Rebecca aproveitou o baixo movimento da noite para se esconder. Precisava de alguns minutos a sós, para poder respirar. Acabou no banheiro dos empregados. "Belo local para respirar", pensou. Ligou a luz e fechou a porta, apoiando-se na pia manchada. O rosto rechonchudo refletido no espelho chamou sua atenção.
- Santo Deus ... eu preciso criar vergonha na cara e fazer um regime. – Murmurou.
Rebecca era o que o mundo se acostumara a chamar de plus size. Obviamente, era muito mais respeitoso do que ser chamada de balofa, balão, pote, barril, ou muitos outros nomes que ela cresceu ouvindo. Contudo, provavelmente por ter crescido tão acostumada com a sinceridade cruel dos que a cercavam, não se acostumava com o tal plus size. Parecia irônico quando saía da boca de alguém ao seu redor.
O colar no pescoço desviou sua atenção. Não sabia o que sentir em relação àquilo - era uma grande interrogação a qualquer racionalidade. Parecia tê-la encarado por toda a noite, como um predador observando sua presa. Fez um exame mental, listando cada bijuteria que possuía – ela poderia ter colocado antes de sair de casa e não se lembrar.
Era bem improvável. Uma coisa era levantar no meio da noite, assaltar a geladeira e acordar sem memória e sem café da manhã, achando que os ratos tinham comido tudo. Outra era achar uma joia verdadeira na sua coleção de imitações baratas da Tiffany, colocar sem perceber e correr para pegar o metrô.
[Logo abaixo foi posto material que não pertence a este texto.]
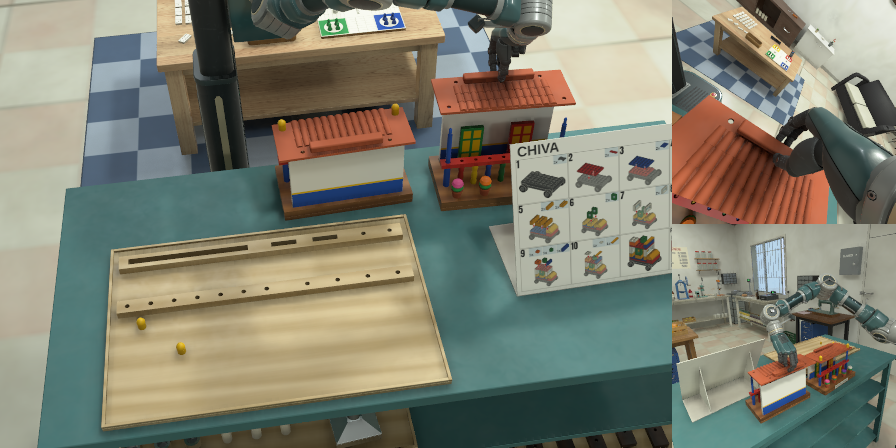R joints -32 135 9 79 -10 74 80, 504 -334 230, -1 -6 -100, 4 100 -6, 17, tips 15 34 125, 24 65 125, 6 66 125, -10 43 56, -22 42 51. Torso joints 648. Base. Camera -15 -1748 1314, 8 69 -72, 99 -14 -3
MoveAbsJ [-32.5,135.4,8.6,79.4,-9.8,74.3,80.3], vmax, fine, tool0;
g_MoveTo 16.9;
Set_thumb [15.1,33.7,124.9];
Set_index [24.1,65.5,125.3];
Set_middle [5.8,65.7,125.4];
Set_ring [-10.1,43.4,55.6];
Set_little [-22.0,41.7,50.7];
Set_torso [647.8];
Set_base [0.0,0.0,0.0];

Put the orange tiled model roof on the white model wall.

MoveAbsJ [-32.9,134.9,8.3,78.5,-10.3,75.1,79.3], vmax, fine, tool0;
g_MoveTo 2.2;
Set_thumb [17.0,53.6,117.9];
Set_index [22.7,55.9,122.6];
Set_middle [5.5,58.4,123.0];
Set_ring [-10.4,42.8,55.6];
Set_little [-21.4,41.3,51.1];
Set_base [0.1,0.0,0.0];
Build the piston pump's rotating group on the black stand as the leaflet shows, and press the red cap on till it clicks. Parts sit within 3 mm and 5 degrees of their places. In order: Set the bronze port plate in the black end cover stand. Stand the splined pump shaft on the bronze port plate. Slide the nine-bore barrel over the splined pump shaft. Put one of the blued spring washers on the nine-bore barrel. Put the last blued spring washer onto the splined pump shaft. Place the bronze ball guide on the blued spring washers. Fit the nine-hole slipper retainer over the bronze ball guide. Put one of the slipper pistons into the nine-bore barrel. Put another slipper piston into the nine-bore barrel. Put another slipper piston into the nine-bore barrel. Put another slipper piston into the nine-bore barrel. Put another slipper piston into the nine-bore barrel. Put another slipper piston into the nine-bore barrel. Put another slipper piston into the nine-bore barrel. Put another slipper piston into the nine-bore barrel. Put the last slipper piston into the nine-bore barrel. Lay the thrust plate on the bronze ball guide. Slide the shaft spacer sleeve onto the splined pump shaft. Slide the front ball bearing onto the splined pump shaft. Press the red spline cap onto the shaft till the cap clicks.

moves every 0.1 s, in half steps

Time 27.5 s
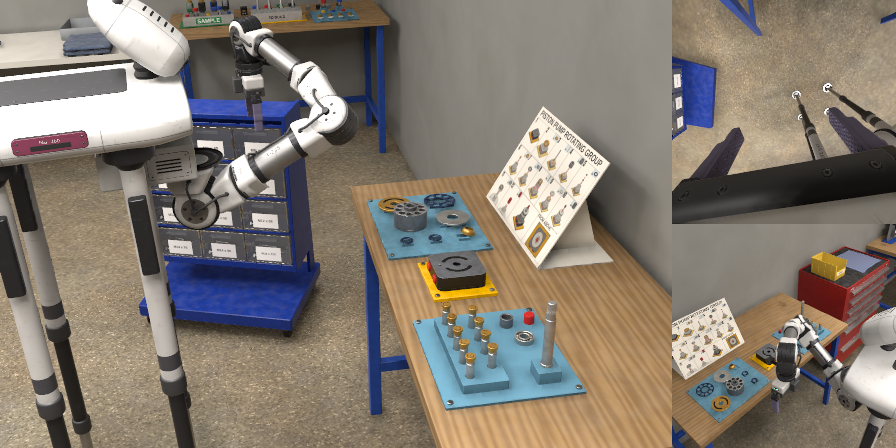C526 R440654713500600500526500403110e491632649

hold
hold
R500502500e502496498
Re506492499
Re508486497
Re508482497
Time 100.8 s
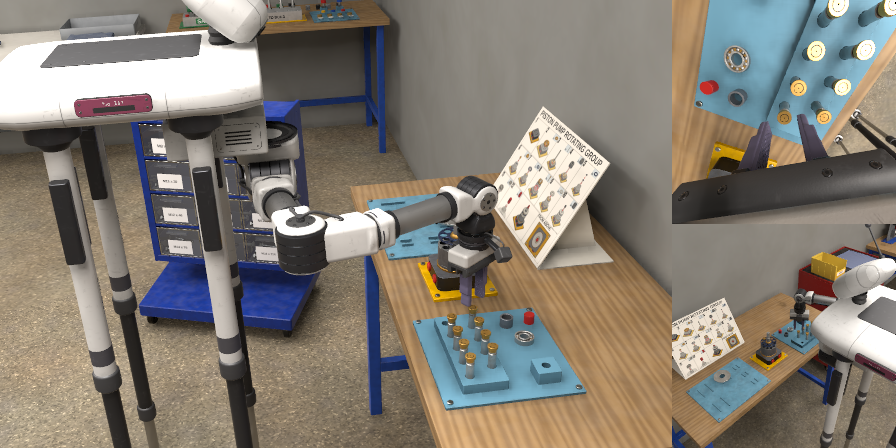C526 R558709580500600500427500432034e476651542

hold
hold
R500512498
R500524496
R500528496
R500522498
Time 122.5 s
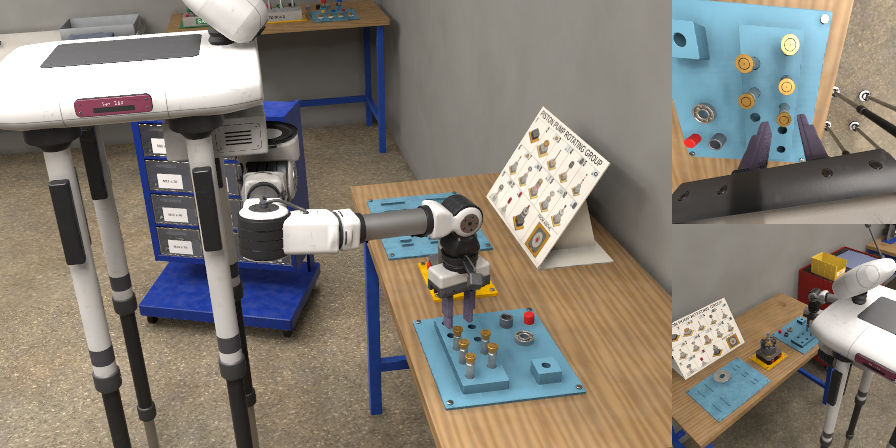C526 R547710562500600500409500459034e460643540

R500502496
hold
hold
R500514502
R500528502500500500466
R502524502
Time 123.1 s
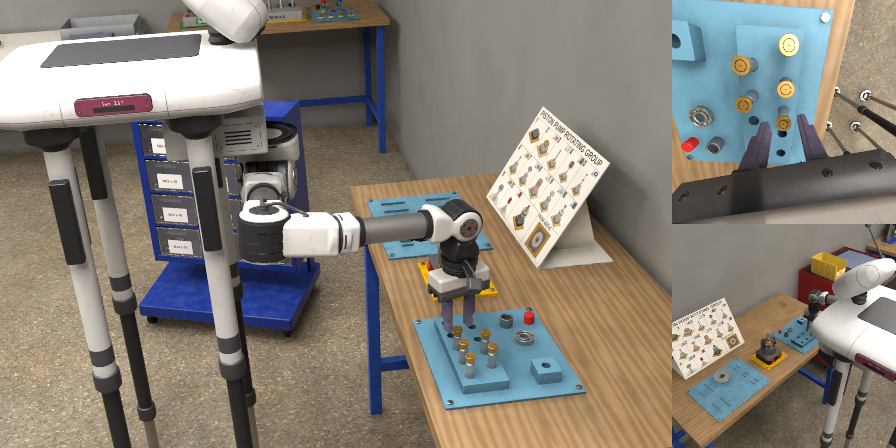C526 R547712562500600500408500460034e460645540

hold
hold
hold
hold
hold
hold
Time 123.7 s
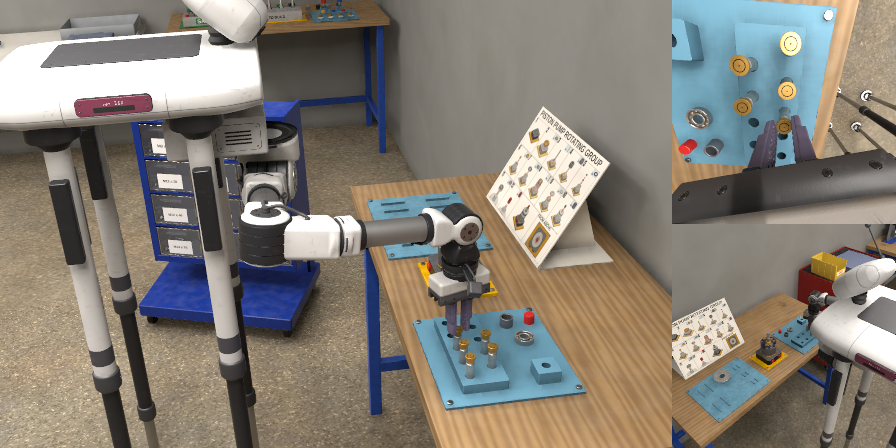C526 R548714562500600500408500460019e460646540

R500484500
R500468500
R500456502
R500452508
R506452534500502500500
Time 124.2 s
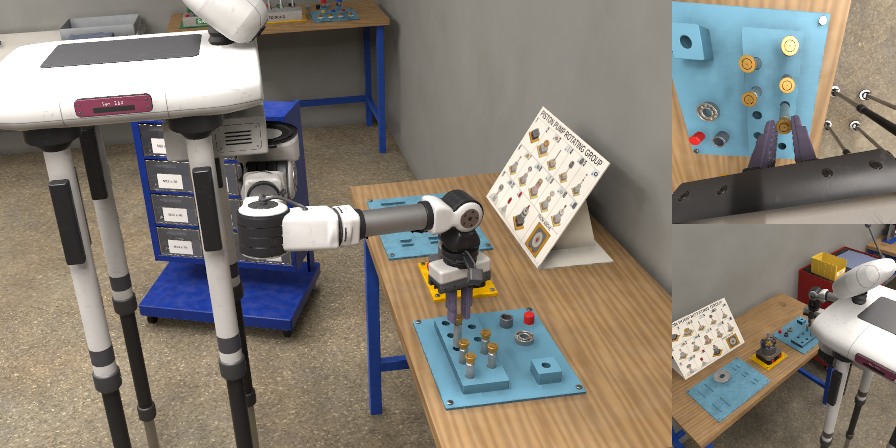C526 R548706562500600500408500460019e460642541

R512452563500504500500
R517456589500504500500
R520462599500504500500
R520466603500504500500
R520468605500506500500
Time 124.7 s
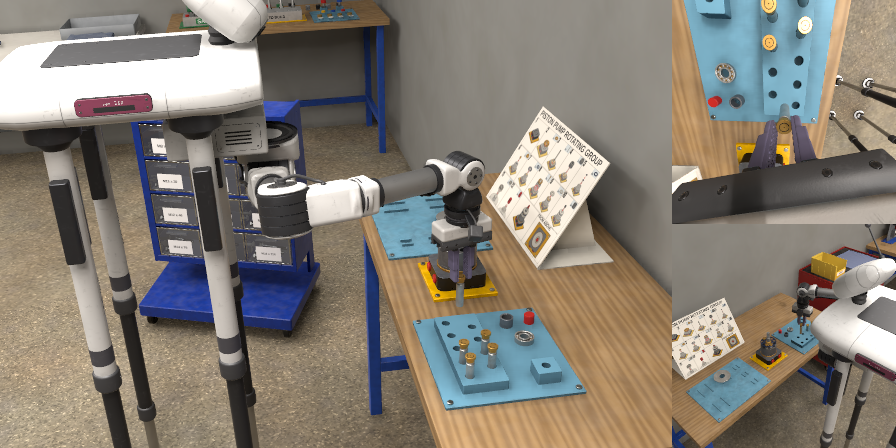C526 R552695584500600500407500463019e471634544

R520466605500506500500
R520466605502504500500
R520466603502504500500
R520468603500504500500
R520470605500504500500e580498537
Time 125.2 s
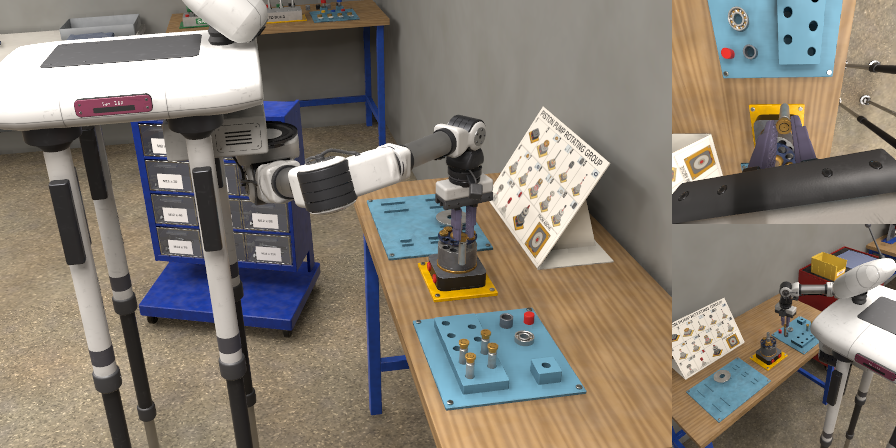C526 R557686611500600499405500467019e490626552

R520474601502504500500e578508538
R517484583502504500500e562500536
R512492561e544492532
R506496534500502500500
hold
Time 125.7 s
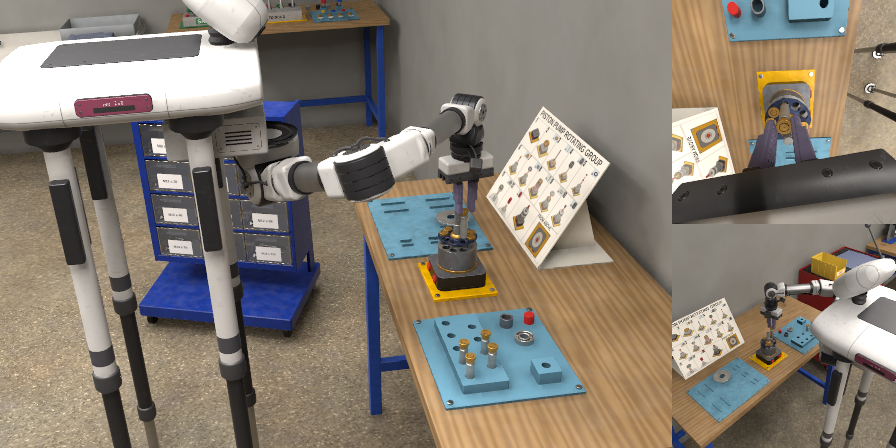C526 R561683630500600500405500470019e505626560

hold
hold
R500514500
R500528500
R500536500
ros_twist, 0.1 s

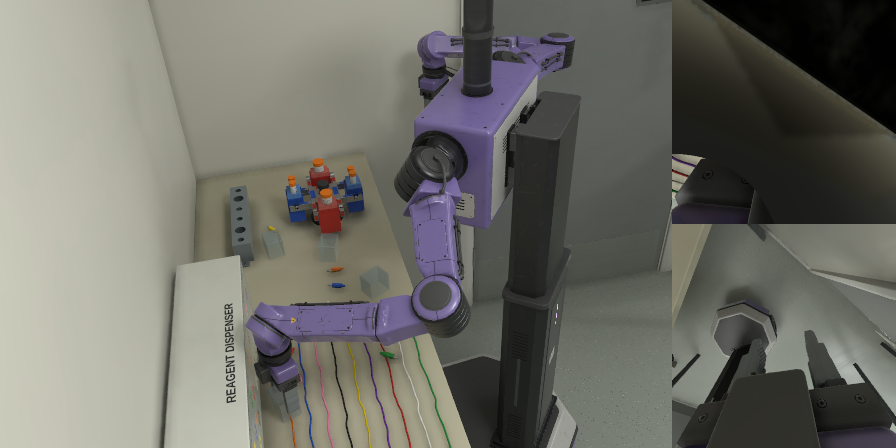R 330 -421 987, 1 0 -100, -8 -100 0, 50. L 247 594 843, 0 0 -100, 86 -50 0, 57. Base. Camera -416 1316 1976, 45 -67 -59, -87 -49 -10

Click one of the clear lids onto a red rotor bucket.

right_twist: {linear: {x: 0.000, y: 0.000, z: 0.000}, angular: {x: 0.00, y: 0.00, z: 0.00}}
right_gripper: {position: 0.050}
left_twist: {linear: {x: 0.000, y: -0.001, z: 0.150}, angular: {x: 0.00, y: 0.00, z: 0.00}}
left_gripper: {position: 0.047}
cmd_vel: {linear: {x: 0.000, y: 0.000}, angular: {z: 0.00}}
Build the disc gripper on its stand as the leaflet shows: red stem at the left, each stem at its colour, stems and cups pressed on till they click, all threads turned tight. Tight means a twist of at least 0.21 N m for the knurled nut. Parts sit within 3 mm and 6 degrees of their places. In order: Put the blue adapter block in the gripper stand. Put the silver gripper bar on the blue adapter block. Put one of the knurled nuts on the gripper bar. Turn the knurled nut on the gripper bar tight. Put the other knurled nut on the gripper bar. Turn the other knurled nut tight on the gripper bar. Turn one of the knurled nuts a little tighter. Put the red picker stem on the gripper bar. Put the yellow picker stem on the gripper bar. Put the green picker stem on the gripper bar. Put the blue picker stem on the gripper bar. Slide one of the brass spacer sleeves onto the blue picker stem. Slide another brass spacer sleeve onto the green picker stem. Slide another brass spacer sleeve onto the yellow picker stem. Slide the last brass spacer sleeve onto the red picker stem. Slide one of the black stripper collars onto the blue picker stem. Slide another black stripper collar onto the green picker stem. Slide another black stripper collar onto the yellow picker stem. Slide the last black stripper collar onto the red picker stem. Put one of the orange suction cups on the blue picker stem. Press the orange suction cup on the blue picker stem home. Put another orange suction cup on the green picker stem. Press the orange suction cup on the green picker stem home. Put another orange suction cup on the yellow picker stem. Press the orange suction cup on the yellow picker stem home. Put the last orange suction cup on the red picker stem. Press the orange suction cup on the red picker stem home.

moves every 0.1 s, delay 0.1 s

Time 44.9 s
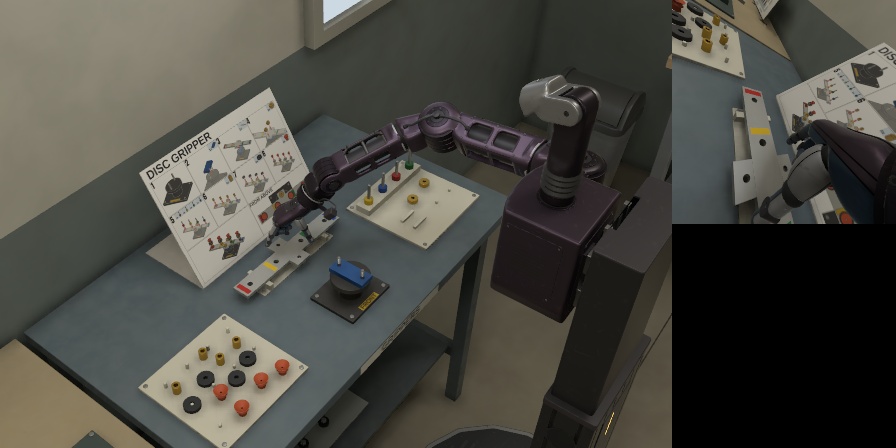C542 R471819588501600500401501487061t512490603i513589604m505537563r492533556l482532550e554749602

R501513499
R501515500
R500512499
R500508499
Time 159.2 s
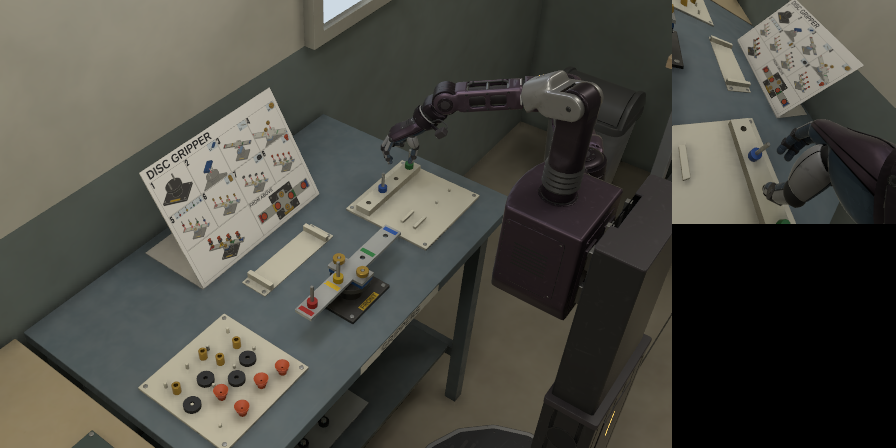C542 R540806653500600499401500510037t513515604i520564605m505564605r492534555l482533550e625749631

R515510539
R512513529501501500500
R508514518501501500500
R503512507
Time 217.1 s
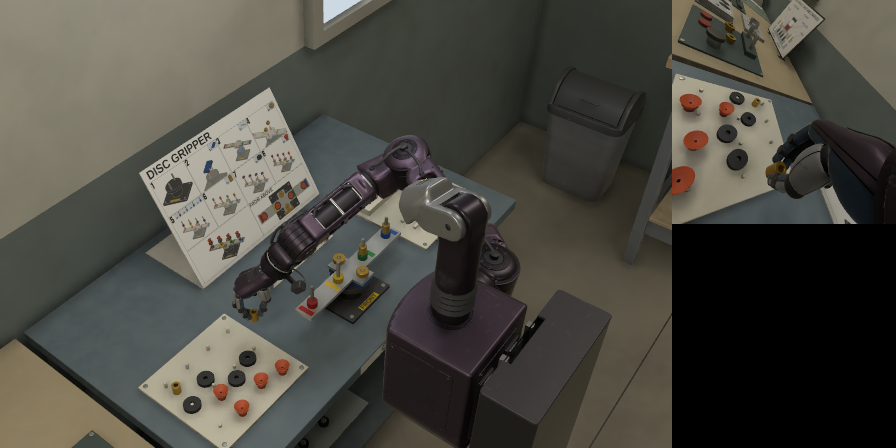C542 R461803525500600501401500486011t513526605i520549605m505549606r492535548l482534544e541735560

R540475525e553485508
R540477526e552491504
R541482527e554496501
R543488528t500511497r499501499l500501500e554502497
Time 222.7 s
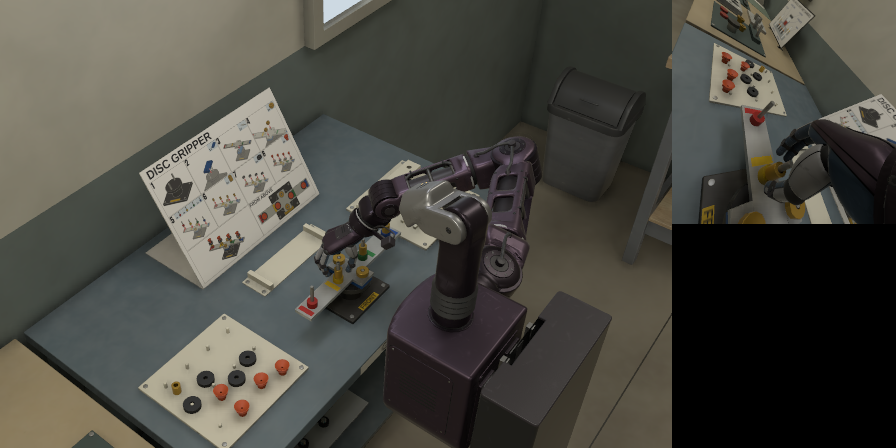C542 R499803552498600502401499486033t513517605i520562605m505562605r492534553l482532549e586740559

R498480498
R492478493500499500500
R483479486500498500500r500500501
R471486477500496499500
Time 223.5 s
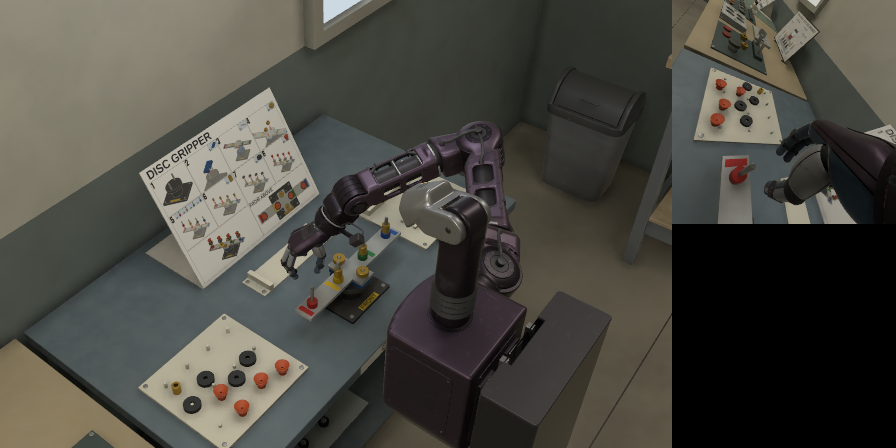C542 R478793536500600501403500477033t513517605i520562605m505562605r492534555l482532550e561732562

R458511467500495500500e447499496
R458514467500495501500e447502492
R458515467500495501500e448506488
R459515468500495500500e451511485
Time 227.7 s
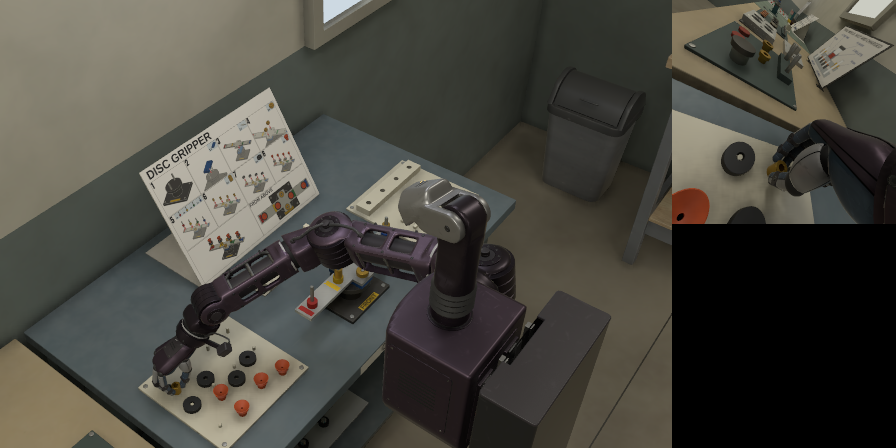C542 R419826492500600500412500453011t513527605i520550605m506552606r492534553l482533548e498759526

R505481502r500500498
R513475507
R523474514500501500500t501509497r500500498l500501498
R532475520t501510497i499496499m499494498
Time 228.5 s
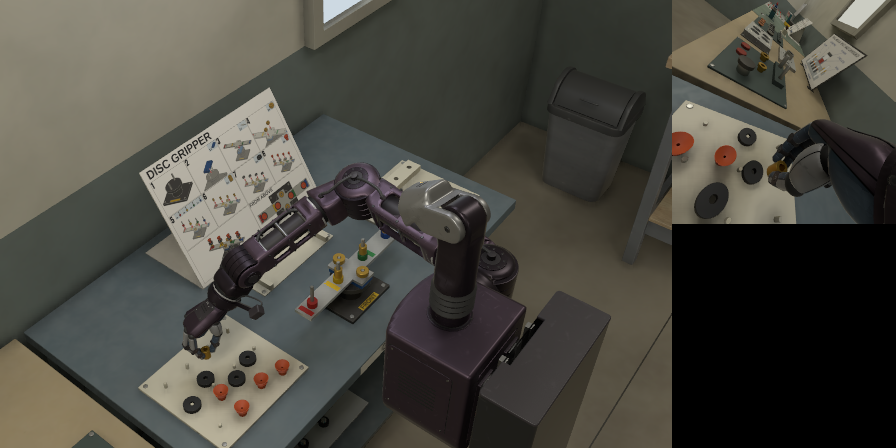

Podia estar ficando louca. Era uma opção que devia considerar. Lembrava-se de uma das irmãs do orfanato que tinha enlouquecido. Já estava bem velha, na época. Ninguém gostava muito dela, porque sempre fez questão de ser mal educada – era a razão por que as crianças pregavam-lhe tantas peças.
Um dia ela simplesmente não aguentou. Pendurou o hábito na cabeça e começou a correr pelada pelo orfanato, como se estivesse numa maratona. Foi engraçado no começou, mas depois ficou assustador. As irmãs tiveram que reunir todos no dia seguinte, explicando que deveriam orar pela Irmã Julia porque ela havia sido tentada pelo demônio, mas agora estava em segurança na casa de Jesus, onde se recuperava.
Loucura, entretanto, não fazia sentido. Qual louco respeitável questiona a própria sanidade¿ Além do quê, Jay havia dito exatamente a mesma coisa sobre o colar, no sonho e quando a viu, no começo daquela noite: "O colar ficou lindo, em você. Combinou com seus olhos".
Parando para pensar, até que não seria totalmente ruim se aquilo tivesse acontecido. Ela e Jay estavam bem próximos no sonho.
É claro, aí estava outra razão pela qual aquilo não fazia sentido.
Respirou fundo e tentou parar seus pensamentos. Precisava se acalmar. Consultou o relógio: já estava trancada no banheiro por vinte minutos. Se ficasse ali por mais tempo, chamariam sua atenção. Olhou para o colar, novamente. Não conseguiria se concentrar no trabalho, se aquela distração continuasse.
Tomou a atitude mais radical em que conseguiu pensar. Precisava se livrar dele. Retirou o colar do pescoço e, hesitante, atirou-o no lixo.
***
A escapada de Rebecca ao banheiro custou-lhe uma imensa pilha de louças, que deveria lavar em tempo recorde. Ninguém questionou sua ausência. Pareciam encará-la com um olhar de "Tá ok. Todo mundo tem direito a uma dor de barriga, na vida", que ela não quis desmentir. Só ficaria mais constrangedor, como se ela realmente estivesse com dor de barriga, mas estivesse com vergonha de assumir.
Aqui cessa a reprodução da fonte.